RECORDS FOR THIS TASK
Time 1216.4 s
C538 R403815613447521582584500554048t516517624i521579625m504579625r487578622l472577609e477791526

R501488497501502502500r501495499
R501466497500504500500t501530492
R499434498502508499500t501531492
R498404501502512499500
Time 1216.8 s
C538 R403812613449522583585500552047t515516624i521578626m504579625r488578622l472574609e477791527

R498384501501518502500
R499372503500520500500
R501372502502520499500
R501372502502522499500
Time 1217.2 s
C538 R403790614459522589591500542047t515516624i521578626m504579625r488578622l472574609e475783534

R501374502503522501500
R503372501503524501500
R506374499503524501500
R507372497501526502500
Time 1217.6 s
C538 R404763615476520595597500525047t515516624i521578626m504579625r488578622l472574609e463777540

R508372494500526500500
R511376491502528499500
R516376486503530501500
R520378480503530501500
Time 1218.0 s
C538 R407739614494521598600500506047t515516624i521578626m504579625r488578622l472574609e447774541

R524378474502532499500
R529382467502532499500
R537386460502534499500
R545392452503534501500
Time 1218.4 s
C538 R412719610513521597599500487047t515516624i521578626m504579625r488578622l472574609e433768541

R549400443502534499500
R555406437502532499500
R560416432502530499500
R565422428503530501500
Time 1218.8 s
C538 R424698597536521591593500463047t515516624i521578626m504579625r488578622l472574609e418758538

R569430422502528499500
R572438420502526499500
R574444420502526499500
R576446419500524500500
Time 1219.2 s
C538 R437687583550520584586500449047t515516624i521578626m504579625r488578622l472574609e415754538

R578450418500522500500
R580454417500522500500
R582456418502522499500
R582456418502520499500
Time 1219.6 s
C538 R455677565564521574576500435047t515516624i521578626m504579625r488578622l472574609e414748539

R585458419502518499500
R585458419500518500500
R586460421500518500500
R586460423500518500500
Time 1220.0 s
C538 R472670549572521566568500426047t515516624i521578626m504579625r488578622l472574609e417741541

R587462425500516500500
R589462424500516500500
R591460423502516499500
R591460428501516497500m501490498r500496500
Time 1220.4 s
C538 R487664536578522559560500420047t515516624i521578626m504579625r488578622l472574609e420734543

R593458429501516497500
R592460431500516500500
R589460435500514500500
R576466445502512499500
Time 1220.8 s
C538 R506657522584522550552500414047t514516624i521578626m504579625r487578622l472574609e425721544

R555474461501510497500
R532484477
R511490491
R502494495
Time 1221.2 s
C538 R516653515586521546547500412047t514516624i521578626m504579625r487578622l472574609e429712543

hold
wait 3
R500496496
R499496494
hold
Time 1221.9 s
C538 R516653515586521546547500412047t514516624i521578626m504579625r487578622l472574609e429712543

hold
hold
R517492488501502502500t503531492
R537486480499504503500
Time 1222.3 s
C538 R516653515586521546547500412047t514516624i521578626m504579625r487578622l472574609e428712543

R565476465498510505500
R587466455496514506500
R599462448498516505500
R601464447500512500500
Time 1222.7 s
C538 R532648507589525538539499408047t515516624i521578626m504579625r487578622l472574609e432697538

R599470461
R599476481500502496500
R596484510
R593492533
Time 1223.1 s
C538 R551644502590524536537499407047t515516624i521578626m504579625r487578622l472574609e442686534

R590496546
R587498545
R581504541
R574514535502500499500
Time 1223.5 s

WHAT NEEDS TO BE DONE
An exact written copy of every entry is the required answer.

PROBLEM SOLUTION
Time 1216.4 s
C538 R403815613447521582584500554048t516517624i521579625m504579625r487578622l472577609e477791526

R501488497501502502500r501495499
R501466497500504500500t501530492
R499434498502508499500t501531492
R498404501502512499500
Time 1216.8 s
C538 R403812613449522583585500552047t515516624i521578626m504579625r488578622l472574609e477791527

R498384501501518502500
R499372503500520500500
R501372502502520499500
R501372502502522499500
Time 1217.2 s
C538 R403790614459522589591500542047t515516624i521578626m504579625r488578622l472574609e475783534

R501374502503522501500
R503372501503524501500
R506374499503524501500
R507372497501526502500
Time 1217.6 s
C538 R404763615476520595597500525047t515516624i521578626m504579625r488578622l472574609e463777540

R508372494500526500500
R511376491502528499500
R516376486503530501500
R520378480503530501500
Time 1218.0 s
C538 R407739614494521598600500506047t515516624i521578626m504579625r488578622l472574609e447774541

R524378474502532499500
R529382467502532499500
R537386460502534499500
R545392452503534501500
Time 1218.4 s
C538 R412719610513521597599500487047t515516624i521578626m504579625r488578622l472574609e433768541

R549400443502534499500
R555406437502532499500
R560416432502530499500
R565422428503530501500
Time 1218.8 s
C538 R424698597536521591593500463047t515516624i521578626m504579625r488578622l472574609e418758538

R569430422502528499500
R572438420502526499500
R574444420502526499500
R576446419500524500500
Time 1219.2 s
C538 R437687583550520584586500449047t515516624i521578626m504579625r488578622l472574609e415754538

R578450418500522500500
R580454417500522500500
R582456418502522499500
R582456418502520499500
Time 1219.6 s
C538 R455677565564521574576500435047t515516624i521578626m504579625r488578622l472574609e414748539

R585458419502518499500
R585458419500518500500
R586460421500518500500
R586460423500518500500
Time 1220.0 s
C538 R472670549572521566568500426047t515516624i521578626m504579625r488578622l472574609e417741541

R587462425500516500500
R589462424500516500500
R591460423502516499500
R591460428501516497500m501490498r500496500
Time 1220.4 s
C538 R487664536578522559560500420047t515516624i521578626m504579625r488578622l472574609e420734543

R593458429501516497500
R592460431500516500500
R589460435500514500500
R576466445502512499500
Time 1220.8 s
C538 R506657522584522550552500414047t514516624i521578626m504579625r487578622l472574609e425721544

R555474461501510497500
R532484477
R511490491
R502494495
Time 1221.2 s
C538 R516653515586521546547500412047t514516624i521578626m504579625r487578622l472574609e429712543

hold
wait 3
R500496496
R499496494
hold
Time 1221.9 s
C538 R516653515586521546547500412047t514516624i521578626m504579625r487578622l472574609e429712543

hold
hold
R517492488501502502500t503531492
R537486480499504503500
Time 1222.3 s
C538 R516653515586521546547500412047t514516624i521578626m504579625r487578622l472574609e428712543

R565476465498510505500
R587466455496514506500
R599462448498516505500
R601464447500512500500
Time 1222.7 s
C538 R532648507589525538539499408047t515516624i521578626m504579625r487578622l472574609e432697538

R599470461
R599476481500502496500
R596484510
R593492533
Time 1223.1 s
C538 R551644502590524536537499407047t515516624i521578626m504579625r487578622l472574609e442686534

R590496546
R587498545
R581504541
R574514535502500499500
Time 1223.5 s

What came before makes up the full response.